The study involved 12000 existing security professionals throughout the world; two-thirds of whom hold an (ISC)2 qualification while one-third do not. “It’s about 20% larger than our last survey – and I think we’re safe in saying it is the largest survey of its kind ever undertaken,” said John Colley, managing director, (ISC)2 EMEA, in discussion with Infosecurity.
Colley believes that three key findings come out of the survey. The first is that the industry simply isn’t attracting enough staff of sufficient quality. “There is an apparent skills shortage in terms of the number of people that are required to actually provide advice and guidance on information security. That’s having a negative impact in a number of areas. First of all,” he explained, “it’s impacting on the workforce itself – 71% said they felt under strain because they don’t have enough staff in place.” Then, he added, that shortage is affecting the company, having a direct effect on the number of breaches and the company’s ability to respond to incidents. And finally, according to 47% of respondents, that inability then has a direct effect on the organization’s customers.

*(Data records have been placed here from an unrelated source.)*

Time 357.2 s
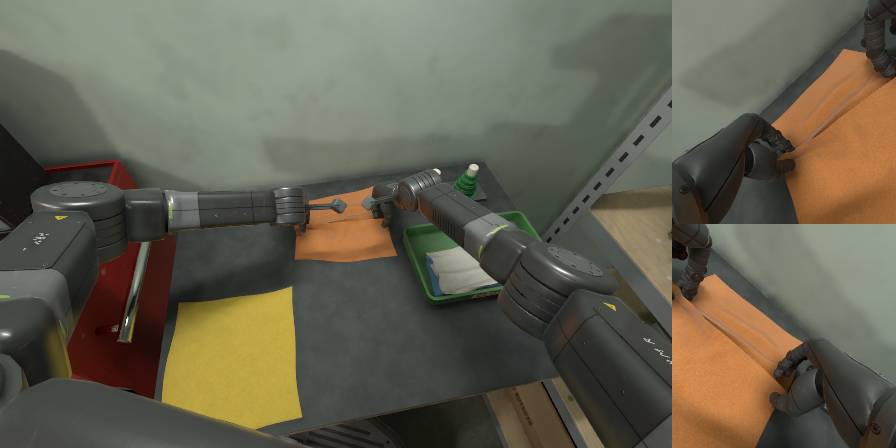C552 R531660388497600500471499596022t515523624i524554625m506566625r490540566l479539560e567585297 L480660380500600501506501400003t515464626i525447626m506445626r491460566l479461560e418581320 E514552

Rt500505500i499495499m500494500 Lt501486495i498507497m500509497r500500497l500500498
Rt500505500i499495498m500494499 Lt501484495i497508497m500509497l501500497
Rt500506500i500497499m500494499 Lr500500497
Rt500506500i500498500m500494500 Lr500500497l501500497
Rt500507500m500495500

“If this issue is not adequately addressed,” warned Colley, “eventually it’s going to have a ripple effect right through the global economy.” He believes that the main problem starts with the education system. “We’re caught in a Catch 22 problem,” he said. “Companies want to employ experienced staff, but without the employment, people can’t get the experience.” While in many professions the education system at least provides some direct training, it doesn’t happen with security, he added. “If you want to be a civil engineer, you can get a degree in civil engineering; but the universities do not offer a degree in security.”

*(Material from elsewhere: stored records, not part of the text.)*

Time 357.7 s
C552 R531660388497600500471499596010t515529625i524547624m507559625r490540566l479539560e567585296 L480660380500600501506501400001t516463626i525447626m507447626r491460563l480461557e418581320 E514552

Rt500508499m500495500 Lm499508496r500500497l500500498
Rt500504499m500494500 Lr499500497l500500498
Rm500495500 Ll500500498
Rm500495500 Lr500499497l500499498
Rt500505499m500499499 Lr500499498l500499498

The second issue highlighted by the survey is an apparent disconnect between IT development and infosecurity. “Application security and software development is perceived as the number one issue for security professionals,” said Colley. “This is because IT doesn’t understand security, and security doesn’t get involved in software development.” One of the approaches we’re taking as an organization, he added, “is to engage more with academia, suggesting that basic security should be taught within IT and science courses. That way, when we turn out computer science graduates, at least they understand the fundamental principles of infosec. They should understand how to identify security requirements, how to design and architect security into systems, and how to code and test for security weaknesses.”
The problem is that neither of these are new issues. They have all been highlighted by (ISC)2 before; but rather than improving, they are arguably getting worse. “The people who are already in the profession,” said Colley, “are in a very privileged position – it’s a bit like the position IT was in 30 or 40 years ago, when they were the prima donnas. With IT, people were very quickly attracted into the profession – but I’m a bit concerned that this is taking so long for security.”
The attractiveness of the profession is the third key finding of the survey. “Information security as a career is resilient,” said Colley. “It’s flourishing, pretty well paid, provides good job security, and has little movement other than career progression.” With safe jobs and good pay, it is now up to education to furnish the right skills.